When you look at a picture of the muscles in the human body, it’s easy to see how they are all connected. This interconnectedness is what lets us move our bodies in different ways, but it’s also what makes it so hard to diagnose and treat lower back pain.
Lower back pain is the fifth most common reason for all doctor visits in the United States. In spite of that, the causes of lower back pain are often a mystery. Dr. Evan Johnson, Director of Physical Therapy at The Spine Hospital at the Neurological Institute of New York, cites literature showing that doctors can diagnose a definite cause for non-specific lower back pain only about 15 percent of the time.
In a talk he gave to physical therapists at NewYork-Presbyterian Hospital, Dr. Johnson explained that part of the reason it’s so difficult to diagnose lower back pain is that elements of the spine are interdependent and may respond to the normal stresses of everyday life in a variety of ways.
The spinal column with all its associated joints and ligaments, the intervertebral discs and the systems of muscles around the spine all affect each other as well as the nearby pelvis and hip joints. This can make it difficult to tell exactly where the problem lies.
For example, hip problems and spine problems are closely related. Doctors call this hip-spine syndrome. Problems with the hip can place increased pressure on the spine, causing lower back pain. Similarly, problems in the spine can radiate pain into the hip, causing hip pain.
The spine and the hip can also affect each other at the same time, Dr. Johnson said. Lower back pain can cause muscles to spasm and shorten, which in turn can reduce hip mobility. This reduced mobility can then place a greater load on the spine in everyday activities, which results in—you guessed it—lower back pain.
“Even in the age of highly sophisticated medical technologies,” says Dr. Johnson. “A thorough physical exam is often necessary to identify and most effectively treat a patient’s condition.” In service to this notion, Dr. Johnson has published and lectured on the principles of physical exam of the spine to audiences of neurosurgeons, orthopedic surgeons, pain medicine physicians, physical therapists and chiropractors in venues throughout the United States.
Interdependence isn’t limited to the physical body. Dr. Johnson also told the group of physical therapists that when lower back pain is chronic, fear plays a large part in how the patient recovers. He said patients sometimes develop “fear-avoidance behaviors” that keep them from going back to work or exercise, or from doing anything they fear might result in more pain.

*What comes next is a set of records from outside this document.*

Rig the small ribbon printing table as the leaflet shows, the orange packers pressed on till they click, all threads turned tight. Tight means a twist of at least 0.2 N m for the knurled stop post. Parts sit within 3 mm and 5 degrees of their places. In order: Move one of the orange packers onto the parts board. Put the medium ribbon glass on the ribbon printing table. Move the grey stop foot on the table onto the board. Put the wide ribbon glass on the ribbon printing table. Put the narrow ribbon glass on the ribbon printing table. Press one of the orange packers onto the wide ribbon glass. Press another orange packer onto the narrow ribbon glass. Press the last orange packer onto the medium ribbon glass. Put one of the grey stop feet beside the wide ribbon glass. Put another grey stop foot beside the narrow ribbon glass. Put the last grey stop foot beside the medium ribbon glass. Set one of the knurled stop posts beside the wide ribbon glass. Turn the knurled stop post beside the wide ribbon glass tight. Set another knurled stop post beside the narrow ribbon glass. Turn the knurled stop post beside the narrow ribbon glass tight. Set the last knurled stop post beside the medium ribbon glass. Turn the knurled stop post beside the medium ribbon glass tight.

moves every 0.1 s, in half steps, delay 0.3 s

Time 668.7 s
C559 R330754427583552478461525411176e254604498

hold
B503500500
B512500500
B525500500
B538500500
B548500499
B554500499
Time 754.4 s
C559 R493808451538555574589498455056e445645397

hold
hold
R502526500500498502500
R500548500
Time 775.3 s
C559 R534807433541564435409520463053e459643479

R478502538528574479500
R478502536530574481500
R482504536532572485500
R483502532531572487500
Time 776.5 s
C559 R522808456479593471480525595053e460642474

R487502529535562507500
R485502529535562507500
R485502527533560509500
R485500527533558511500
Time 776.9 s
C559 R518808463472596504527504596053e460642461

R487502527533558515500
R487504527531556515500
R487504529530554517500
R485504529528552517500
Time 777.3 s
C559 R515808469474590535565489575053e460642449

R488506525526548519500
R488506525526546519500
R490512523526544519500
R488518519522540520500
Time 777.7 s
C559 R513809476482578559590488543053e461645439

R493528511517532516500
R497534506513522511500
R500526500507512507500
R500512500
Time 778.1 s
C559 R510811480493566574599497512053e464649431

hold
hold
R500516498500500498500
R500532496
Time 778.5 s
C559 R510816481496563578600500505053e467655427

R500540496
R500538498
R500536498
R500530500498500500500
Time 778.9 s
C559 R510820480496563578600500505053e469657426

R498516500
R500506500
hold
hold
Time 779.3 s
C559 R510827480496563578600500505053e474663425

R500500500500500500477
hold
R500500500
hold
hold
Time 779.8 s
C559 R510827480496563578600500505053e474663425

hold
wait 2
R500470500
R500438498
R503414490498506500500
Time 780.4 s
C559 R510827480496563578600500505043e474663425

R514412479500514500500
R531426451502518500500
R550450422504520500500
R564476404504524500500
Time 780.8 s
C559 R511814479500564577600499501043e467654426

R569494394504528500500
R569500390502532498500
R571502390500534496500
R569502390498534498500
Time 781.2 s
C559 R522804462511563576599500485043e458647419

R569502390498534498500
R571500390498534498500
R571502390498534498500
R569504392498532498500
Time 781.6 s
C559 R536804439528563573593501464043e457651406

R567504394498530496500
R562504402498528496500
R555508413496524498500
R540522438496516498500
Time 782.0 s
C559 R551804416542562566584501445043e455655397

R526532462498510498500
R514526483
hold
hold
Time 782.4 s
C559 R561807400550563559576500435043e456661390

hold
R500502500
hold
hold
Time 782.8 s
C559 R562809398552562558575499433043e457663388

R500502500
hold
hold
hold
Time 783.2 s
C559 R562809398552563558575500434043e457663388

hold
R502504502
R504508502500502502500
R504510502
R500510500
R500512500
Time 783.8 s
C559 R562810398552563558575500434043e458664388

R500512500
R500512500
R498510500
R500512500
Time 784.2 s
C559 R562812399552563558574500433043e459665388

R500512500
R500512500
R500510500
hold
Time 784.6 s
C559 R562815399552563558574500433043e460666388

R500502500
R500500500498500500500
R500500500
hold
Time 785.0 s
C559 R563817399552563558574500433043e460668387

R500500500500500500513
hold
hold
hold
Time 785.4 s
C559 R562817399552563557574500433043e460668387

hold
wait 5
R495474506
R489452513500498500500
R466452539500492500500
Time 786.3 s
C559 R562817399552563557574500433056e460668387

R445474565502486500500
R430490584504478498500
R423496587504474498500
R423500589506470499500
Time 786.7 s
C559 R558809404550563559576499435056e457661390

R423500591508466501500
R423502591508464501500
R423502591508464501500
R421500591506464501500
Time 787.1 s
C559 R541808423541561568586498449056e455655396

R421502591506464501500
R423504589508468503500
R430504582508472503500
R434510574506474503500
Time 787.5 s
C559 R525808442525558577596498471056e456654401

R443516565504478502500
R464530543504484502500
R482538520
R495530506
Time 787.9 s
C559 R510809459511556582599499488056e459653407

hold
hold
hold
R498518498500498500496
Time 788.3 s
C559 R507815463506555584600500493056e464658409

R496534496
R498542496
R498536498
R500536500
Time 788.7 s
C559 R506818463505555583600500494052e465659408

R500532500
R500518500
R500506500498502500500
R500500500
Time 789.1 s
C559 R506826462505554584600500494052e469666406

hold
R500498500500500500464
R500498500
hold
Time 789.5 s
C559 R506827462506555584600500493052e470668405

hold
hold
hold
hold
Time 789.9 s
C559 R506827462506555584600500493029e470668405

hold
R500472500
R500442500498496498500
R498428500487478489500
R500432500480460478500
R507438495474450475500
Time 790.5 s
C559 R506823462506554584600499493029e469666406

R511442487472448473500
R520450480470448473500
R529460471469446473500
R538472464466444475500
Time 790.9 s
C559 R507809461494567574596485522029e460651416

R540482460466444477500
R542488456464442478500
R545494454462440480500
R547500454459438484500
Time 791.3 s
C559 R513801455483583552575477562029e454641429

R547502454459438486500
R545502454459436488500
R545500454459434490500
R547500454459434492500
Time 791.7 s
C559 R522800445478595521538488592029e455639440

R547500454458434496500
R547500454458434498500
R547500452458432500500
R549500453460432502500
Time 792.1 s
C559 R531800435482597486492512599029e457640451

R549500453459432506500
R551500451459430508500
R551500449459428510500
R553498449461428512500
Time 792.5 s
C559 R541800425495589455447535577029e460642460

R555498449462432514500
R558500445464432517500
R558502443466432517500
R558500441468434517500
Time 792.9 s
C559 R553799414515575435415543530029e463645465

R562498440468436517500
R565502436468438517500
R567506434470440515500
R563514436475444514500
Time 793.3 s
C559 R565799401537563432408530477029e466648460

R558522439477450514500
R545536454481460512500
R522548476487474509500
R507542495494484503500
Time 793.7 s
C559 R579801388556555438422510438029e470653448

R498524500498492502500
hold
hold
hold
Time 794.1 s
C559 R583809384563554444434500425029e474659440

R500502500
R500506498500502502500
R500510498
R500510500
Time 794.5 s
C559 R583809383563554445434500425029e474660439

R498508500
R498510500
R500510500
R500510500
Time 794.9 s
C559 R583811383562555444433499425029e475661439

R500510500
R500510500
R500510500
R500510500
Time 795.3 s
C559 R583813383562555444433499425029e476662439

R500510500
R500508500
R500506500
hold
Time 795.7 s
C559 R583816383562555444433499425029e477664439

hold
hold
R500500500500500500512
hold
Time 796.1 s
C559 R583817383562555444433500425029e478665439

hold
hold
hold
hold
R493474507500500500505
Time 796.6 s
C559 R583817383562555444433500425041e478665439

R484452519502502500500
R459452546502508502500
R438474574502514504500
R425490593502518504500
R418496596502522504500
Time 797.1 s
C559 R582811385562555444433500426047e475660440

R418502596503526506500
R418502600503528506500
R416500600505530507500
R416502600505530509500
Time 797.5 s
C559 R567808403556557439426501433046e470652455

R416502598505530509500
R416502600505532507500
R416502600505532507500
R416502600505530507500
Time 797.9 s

The problem is that avoiding activity allows the muscles to weaken, which results in more pain. Dr. Johnson said this cycle of fear-avoidance behaviors often leads to disability and sometimes depression.
Dr. Johnson said physicians have to examine the patient carefully, taking the interdependence of the spine and the rest of the body into account, to find and treat the actual source of the pain. They also have to remember the role pain and fear play in healing, and to help patients not only regain physical health but manage their fear of back pain as well. It’s all connected.